Using Catalyst and Symbolics/ModelingToolkit together

Hi there! I have been very impressed by Catalyst and using it to solve (stochastic) differential equations, but have been having trouble using the generated equations for other tasks. More specifically, I have been trying to find nullclines of generated systems and to implement the total quasi-steady state approximation (like, for example, is done in * Modeling Networks of Coupled Enzymatic Reactions Using the Total Quasi-Steady State Approximation).

Right now, my approach is to convert the system to an ODESystem and to redefine the species as variables, but I keep running into problems. The closest example I could find was Getting Catalyst and Oscar to work together. I would really appreciate an example of how to use Catalyst and Symbolics/ModelingToolkit together, in order to have more control over what I can do with the generated equations. Does such an example exist already and have I been unable to find it?

If not, could someone maybe show how I would, for example, implement the total-quasi steady state assumption on a simple push-pull cycle like

push_pull=@reaction_network begin
	(k_a, k_d), X + K <--> XK
	k_cat, 		XK --> X⁺ + K
	(k_a, k_d), X⁺ + P <--> X⁺P
	k_cat, 		X⁺P --> X + P
end

That would really help me out (and hopefully others too)!

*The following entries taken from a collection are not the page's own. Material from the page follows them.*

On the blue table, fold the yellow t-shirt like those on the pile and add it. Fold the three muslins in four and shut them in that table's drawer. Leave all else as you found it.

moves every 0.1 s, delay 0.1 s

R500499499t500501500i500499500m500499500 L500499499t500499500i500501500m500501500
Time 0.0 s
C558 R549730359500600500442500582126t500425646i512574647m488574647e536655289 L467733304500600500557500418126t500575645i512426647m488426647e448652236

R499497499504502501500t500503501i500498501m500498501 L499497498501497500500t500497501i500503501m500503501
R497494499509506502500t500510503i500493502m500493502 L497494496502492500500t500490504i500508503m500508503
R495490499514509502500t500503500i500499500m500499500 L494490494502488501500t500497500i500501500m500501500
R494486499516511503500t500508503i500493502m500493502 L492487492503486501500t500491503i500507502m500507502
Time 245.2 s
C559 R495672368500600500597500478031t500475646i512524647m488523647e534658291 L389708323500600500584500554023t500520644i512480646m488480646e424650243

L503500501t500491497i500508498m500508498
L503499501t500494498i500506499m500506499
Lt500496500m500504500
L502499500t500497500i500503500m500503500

Perhaps it helps if I share my current approach: I have tried multiple things, but the one that has seemed most promising so far is first converting the reaction network to an ODESystem and subsequently modifying the expressions.

using Catalyst, Symbolics

push_pull=@reaction_network begin
	(k_a, k_d), X + K <--> XK
	k_cat, 		XK --> X⁺ + K
	(k_a, k_d), X⁺ + P <--> X⁺P
	k_cat, 		X⁺P --> X + P
end

#Convert to ODESystem:
osys = convert(ODESystem, push_pull)

#Access equations
eqs=equations(osys)

#Redefine species as variables:
@variables t
@variables X(t) K(t) XK(t) X⁺(t) P(t) X⁺P(t)
@parameters k_a k_d k_cat
D=Differential(t)

#Find equations for the intermediates
XK_eq = first(filter(eq -> isequal(D(XK), eq.lhs), eqs))
X⁺P_eq = first(filter(eq -> isequal(D(X⁺P), eq.lhs), eqs))
	
#Find the equation for X⁺
X⁺_eq = first(filter(eq -> isequal(D(X⁺), eq.lhs), eqs))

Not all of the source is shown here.